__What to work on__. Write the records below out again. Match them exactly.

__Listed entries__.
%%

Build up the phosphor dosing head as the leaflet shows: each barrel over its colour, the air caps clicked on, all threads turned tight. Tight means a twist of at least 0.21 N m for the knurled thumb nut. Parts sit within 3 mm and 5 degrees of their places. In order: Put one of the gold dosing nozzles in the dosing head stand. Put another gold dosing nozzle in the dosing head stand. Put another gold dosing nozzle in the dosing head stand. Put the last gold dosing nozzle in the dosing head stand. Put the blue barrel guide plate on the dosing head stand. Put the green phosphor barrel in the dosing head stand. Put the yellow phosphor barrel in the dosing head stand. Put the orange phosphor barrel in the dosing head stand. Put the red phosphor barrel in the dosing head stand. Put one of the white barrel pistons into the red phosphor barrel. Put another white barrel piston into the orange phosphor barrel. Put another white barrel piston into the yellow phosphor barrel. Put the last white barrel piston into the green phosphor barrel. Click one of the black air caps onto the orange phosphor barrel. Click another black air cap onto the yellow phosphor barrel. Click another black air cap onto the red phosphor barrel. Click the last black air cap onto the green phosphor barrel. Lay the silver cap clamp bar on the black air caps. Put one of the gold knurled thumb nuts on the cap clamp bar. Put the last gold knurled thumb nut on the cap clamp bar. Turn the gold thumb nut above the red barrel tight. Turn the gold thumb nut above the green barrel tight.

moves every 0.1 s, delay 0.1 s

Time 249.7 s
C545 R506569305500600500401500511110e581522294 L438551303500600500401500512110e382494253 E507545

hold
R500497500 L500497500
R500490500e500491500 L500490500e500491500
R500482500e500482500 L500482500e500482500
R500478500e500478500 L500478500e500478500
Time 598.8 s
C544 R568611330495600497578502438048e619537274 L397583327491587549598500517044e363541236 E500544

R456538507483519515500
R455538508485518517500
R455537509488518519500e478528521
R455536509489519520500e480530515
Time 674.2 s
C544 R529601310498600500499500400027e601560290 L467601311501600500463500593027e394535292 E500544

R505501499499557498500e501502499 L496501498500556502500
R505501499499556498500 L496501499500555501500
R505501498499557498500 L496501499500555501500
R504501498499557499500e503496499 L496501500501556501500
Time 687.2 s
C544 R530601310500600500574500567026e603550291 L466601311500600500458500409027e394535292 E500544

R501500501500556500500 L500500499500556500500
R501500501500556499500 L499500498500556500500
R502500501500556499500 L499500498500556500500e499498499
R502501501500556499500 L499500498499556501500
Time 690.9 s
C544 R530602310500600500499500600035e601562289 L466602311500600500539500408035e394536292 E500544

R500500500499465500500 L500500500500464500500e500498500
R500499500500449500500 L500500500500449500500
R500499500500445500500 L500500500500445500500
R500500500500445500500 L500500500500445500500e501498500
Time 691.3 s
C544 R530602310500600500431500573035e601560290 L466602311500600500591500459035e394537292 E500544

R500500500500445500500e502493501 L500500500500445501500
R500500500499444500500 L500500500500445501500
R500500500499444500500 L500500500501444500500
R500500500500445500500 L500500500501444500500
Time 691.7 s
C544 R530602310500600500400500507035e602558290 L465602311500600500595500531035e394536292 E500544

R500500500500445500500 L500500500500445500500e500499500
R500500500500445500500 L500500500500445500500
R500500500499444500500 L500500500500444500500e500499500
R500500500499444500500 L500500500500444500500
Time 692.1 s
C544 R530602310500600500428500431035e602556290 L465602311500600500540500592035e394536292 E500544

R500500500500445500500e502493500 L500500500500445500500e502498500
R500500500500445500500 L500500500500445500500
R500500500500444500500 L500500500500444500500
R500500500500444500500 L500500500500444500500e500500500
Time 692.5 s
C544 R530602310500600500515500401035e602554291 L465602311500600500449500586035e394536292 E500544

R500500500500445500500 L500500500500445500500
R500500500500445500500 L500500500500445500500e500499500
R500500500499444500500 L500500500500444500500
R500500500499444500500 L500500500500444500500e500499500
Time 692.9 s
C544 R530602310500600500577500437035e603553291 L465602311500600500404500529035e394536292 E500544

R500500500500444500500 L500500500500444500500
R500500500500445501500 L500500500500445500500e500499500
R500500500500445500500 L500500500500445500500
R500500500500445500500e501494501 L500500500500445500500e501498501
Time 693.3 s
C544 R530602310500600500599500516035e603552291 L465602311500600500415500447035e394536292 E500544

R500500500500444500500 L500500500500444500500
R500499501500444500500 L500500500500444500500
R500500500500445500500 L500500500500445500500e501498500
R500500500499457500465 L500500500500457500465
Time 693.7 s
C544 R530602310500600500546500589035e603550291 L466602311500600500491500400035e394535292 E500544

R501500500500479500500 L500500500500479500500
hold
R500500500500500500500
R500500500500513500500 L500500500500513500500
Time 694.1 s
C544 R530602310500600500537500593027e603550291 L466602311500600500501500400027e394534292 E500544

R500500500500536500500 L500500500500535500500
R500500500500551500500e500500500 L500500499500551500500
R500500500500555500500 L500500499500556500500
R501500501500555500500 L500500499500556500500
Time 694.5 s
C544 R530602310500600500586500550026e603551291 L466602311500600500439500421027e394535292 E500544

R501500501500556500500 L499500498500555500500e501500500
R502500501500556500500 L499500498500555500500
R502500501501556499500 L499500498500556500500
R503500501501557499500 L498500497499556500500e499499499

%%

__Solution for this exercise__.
Build up the phosphor dosing head as the leaflet shows: each barrel over its colour, the air caps clicked on, all threads turned tight. Tight means a twist of at least 0.21 N m for the knurled thumb nut. Parts sit within 3 mm and 5 degrees of their places. In order: Put one of the gold dosing nozzles in the dosing head stand. Put another gold dosing nozzle in the dosing head stand. Put another gold dosing nozzle in the dosing head stand. Put the last gold dosing nozzle in the dosing head stand. Put the blue barrel guide plate on the dosing head stand. Put the green phosphor barrel in the dosing head stand. Put the yellow phosphor barrel in the dosing head stand. Put the orange phosphor barrel in the dosing head stand. Put the red phosphor barrel in the dosing head stand. Put one of the white barrel pistons into the red phosphor barrel. Put another white barrel piston into the orange phosphor barrel. Put another white barrel piston into the yellow phosphor barrel. Put the last white barrel piston into the green phosphor barrel. Click one of the black air caps onto the orange phosphor barrel. Click another black air cap onto the yellow phosphor barrel. Click another black air cap onto the red phosphor barrel. Click the last black air cap onto the green phosphor barrel. Lay the silver cap clamp bar on the black air caps. Put one of the gold knurled thumb nuts on the cap clamp bar. Put the last gold knurled thumb nut on the cap clamp bar. Turn the gold thumb nut above the red barrel tight. Turn the gold thumb nut above the green barrel tight.

moves every 0.1 s, delay 0.1 s

Time 249.7 s
C545 R506569305500600500401500511110e581522294 L438551303500600500401500512110e382494253 E507545

hold
R500497500 L500497500
R500490500e500491500 L500490500e500491500
R500482500e500482500 L500482500e500482500
R500478500e500478500 L500478500e500478500
Time 598.8 s
C544 R568611330495600497578502438048e619537274 L397583327491587549598500517044e363541236 E500544

R456538507483519515500
R455538508485518517500
R455537509488518519500e478528521
R455536509489519520500e480530515
Time 674.2 s
C544 R529601310498600500499500400027e601560290 L467601311501600500463500593027e394535292 E500544

R505501499499557498500e501502499 L496501498500556502500
R505501499499556498500 L496501499500555501500
R505501498499557498500 L496501499500555501500
R504501498499557499500e503496499 L496501500501556501500
Time 687.2 s
C544 R530601310500600500574500567026e603550291 L466601311500600500458500409027e394535292 E500544

R501500501500556500500 L500500499500556500500
R501500501500556499500 L499500498500556500500
R502500501500556499500 L499500498500556500500e499498499
R502501501500556499500 L499500498499556501500
Time 690.9 s
C544 R530602310500600500499500600035e601562289 L466602311500600500539500408035e394536292 E500544

R500500500499465500500 L500500500500464500500e500498500
R500499500500449500500 L500500500500449500500
R500499500500445500500 L500500500500445500500
R500500500500445500500 L500500500500445500500e501498500
Time 691.3 s
C544 R530602310500600500431500573035e601560290 L466602311500600500591500459035e394537292 E500544

R500500500500445500500e502493501 L500500500500445501500
R500500500499444500500 L500500500500445501500
R500500500499444500500 L500500500501444500500
R500500500500445500500 L500500500501444500500
Time 691.7 s
C544 R530602310500600500400500507035e602558290 L465602311500600500595500531035e394536292 E500544

R500500500500445500500 L500500500500445500500e500499500
R500500500500445500500 L500500500500445500500
R500500500499444500500 L500500500500444500500e500499500
R500500500499444500500 L500500500500444500500
Time 692.1 s
C544 R530602310500600500428500431035e602556290 L465602311500600500540500592035e394536292 E500544

R500500500500445500500e502493500 L500500500500445500500e502498500
R500500500500445500500 L500500500500445500500
R500500500500444500500 L500500500500444500500
R500500500500444500500 L500500500500444500500e500500500
Time 692.5 s
C544 R530602310500600500515500401035e602554291 L465602311500600500449500586035e394536292 E500544

R500500500500445500500 L500500500500445500500
R500500500500445500500 L500500500500445500500e500499500
R500500500499444500500 L500500500500444500500
R500500500499444500500 L500500500500444500500e500499500
Time 692.9 s
C544 R530602310500600500577500437035e603553291 L465602311500600500404500529035e394536292 E500544

R500500500500444500500 L500500500500444500500
R500500500500445501500 L500500500500445500500e500499500
R500500500500445500500 L500500500500445500500
R500500500500445500500e501494501 L500500500500445500500e501498501
Time 693.3 s
C544 R530602310500600500599500516035e603552291 L465602311500600500415500447035e394536292 E500544

R500500500500444500500 L500500500500444500500
R500499501500444500500 L500500500500444500500
R500500500500445500500 L500500500500445500500e501498500
R500500500499457500465 L500500500500457500465
Time 693.7 s
C544 R530602310500600500546500589035e603550291 L466602311500600500491500400035e394535292 E500544

R501500500500479500500 L500500500500479500500
hold
R500500500500500500500
R500500500500513500500 L500500500500513500500
Time 694.1 s
C544 R530602310500600500537500593027e603550291 L466602311500600500501500400027e394534292 E500544

R500500500500536500500 L500500500500535500500
R500500500500551500500e500500500 L500500499500551500500
R500500500500555500500 L500500499500556500500
R501500501500555500500 L500500499500556500500
Time 694.5 s
C544 R530602310500600500586500550026e603551291 L466602311500600500439500421027e394535292 E500544

R501500501500556500500 L499500498500555500500e501500500
R502500501500556500500 L499500498500555500500
R502500501501556499500 L499500498500556500500
R503500501501557499500 L498500497499556500500e499499499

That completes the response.